A few days ago, my wife wrote down a simple stir-fry recipe for me to cook. I’m on nurse duty, and this particular recipe is the kind of comfort food she needs to help her recuperate. I’m a decent cook (and, the recipe is simple), so after one go, I managed to memorize it. I just finished cooking my third (and this time, double!) batch of it, and am feeling mighty good. How can it be that this simple act of getting my mis-en-place, chopping, and then sequencing the frying could be so satisfying? The answer is twofold: flow and acts of kindness.
You may have heard of flow (a.k.a. “the zone”) elsewhere. If not, it’s simply the concept of “a feeling of energized focus, full involvement, and enjoyment in the process of [an] activity.” It also happens to be one of the fundamental ways to help improve happiness, and according to “The How of Happiness” by Sonja Lyubomirsky, for me personally it is one the the most effective ways to build happiness. No wonder I feel so good! But, I am not a chef, nor do I aspire to be one. How can it be that cooking this meal got me into a flow state?

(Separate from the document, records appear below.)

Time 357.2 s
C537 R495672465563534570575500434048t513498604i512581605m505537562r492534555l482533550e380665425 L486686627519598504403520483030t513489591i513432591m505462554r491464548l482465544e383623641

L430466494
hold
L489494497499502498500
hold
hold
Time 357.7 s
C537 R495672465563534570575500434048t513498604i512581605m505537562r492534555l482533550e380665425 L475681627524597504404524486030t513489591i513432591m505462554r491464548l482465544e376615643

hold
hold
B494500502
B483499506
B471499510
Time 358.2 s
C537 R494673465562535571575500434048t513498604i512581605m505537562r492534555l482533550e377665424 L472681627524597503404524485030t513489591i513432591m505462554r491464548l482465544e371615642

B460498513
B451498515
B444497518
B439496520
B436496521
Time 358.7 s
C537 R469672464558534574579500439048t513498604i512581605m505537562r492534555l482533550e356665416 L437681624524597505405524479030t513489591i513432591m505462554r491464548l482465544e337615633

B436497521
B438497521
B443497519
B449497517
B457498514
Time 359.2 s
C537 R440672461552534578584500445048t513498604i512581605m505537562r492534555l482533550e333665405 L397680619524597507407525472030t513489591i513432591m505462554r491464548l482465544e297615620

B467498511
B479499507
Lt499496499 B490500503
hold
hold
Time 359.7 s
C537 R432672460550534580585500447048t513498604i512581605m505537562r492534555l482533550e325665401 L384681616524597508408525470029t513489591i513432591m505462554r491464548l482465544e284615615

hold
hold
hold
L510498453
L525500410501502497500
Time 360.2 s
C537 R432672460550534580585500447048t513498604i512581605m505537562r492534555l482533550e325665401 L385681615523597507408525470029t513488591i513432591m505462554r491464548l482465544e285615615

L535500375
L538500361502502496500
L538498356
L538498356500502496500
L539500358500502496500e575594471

One common mistake for those seeking flow is to look in the wrong places. I’m a data scientist by profession, so naturally I’d expect to achieve flow when I’m writing code or analyzing data, and indeed I do (lucky for me, or I’d have to seriously consider another profession!) But that doesn’t mean that I can’t find flow in doing such “mundane” things as preparing a meal or going for a bicycle ride. According to Lyubomirsky, “we can experience flow in almost anything we do, however monotonous or tedious it might appear.” It helps that this this particular activity was also a way for me to “invest in social connections” via an “act of kindness” (in this case, the most important social connection I have – the one with my spouse!) – both activities that Lyubomirsky also proposes to help increase happiness. So naturally I’m feeling quite good right now.
If you’re interested in ways to improve flow (and happiness!) in your daily life, I highly recommend reading Lyubomirsky’s book (esp. Chapter 7), or the book by the originator of the concept – Flow by Mihály Csíkszentmihályi. You may find ways to turn the mundane into the sublime.